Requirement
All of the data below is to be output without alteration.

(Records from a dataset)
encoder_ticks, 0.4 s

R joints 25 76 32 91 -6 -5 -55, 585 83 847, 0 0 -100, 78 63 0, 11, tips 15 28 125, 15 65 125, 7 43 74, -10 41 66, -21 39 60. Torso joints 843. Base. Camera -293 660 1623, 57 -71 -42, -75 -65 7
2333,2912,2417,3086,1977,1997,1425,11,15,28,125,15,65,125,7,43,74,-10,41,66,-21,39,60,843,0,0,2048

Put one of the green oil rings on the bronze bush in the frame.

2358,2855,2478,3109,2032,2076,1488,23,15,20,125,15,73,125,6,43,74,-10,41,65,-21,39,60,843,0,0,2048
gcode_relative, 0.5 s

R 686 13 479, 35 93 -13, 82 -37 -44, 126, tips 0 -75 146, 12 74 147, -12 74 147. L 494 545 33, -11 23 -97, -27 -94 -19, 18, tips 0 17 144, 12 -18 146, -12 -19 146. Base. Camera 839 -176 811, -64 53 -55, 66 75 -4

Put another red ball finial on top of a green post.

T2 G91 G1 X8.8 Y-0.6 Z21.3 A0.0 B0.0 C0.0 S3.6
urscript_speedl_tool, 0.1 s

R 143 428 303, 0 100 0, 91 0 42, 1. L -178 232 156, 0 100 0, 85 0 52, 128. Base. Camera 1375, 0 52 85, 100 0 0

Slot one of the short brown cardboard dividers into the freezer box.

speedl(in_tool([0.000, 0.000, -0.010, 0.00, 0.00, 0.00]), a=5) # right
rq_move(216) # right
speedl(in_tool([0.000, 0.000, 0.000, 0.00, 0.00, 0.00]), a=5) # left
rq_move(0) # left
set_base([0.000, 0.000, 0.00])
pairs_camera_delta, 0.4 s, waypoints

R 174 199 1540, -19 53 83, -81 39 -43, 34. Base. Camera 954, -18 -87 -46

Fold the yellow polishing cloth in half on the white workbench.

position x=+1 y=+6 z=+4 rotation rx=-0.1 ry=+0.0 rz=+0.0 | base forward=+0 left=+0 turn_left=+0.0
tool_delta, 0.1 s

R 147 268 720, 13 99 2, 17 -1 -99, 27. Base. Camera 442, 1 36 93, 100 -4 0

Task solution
encoder_ticks, 0.4 s

R joints 25 76 32 91 -6 -5 -55, 585 83 847, 0 0 -100, 78 63 0, 11, tips 15 28 125, 15 65 125, 7 43 74, -10 41 66, -21 39 60. Torso joints 843. Base. Camera -293 660 1623, 57 -71 -42, -75 -65 7
2333,2912,2417,3086,1977,1997,1425,11,15,28,125,15,65,125,7,43,74,-10,41,66,-21,39,60,843,0,0,2048

Put one of the green oil rings on the bronze bush in the frame.

2358,2855,2478,3109,2032,2076,1488,23,15,20,125,15,73,125,6,43,74,-10,41,65,-21,39,60,843,0,0,2048
gcode_relative, 0.5 s

R 686 13 479, 35 93 -13, 82 -37 -44, 126, tips 0 -75 146, 12 74 147, -12 74 147. L 494 545 33, -11 23 -97, -27 -94 -19, 18, tips 0 17 144, 12 -18 146, -12 -19 146. Base. Camera 839 -176 811, -64 53 -55, 66 75 -4

Put another red ball finial on top of a green post.

T2 G91 G1 X8.8 Y-0.6 Z21.3 A0.0 B0.0 C0.0 S3.6
urscript_speedl_tool, 0.1 s

R 143 428 303, 0 100 0, 91 0 42, 1. L -178 232 156, 0 100 0, 85 0 52, 128. Base. Camera 1375, 0 52 85, 100 0 0

Slot one of the short brown cardboard dividers into the freezer box.

speedl(in_tool([0.000, 0.000, -0.010, 0.00, 0.00, 0.00]), a=5) # right
rq_move(216) # right
speedl(in_tool([0.000, 0.000, 0.000, 0.00, 0.00, 0.00]), a=5) # left
rq_move(0) # left
set_base([0.000, 0.000, 0.00])
pairs_camera_delta, 0.4 s, waypoints

R 174 199 1540, -19 53 83, -81 39 -43, 34. Base. Camera 954, -18 -87 -46

Fold the yellow polishing cloth in half on the white workbench.

position x=+1 y=+6 z=+4 rotation rx=-0.1 ry=+0.0 rz=+0.0 | base forward=+0 left=+0 turn_left=+0.0
tool_delta, 0.1 s

R 147 268 720, 13 99 2, 17 -1 -99, 27. Base. Camera 442, 1 36 93, 100 -4 0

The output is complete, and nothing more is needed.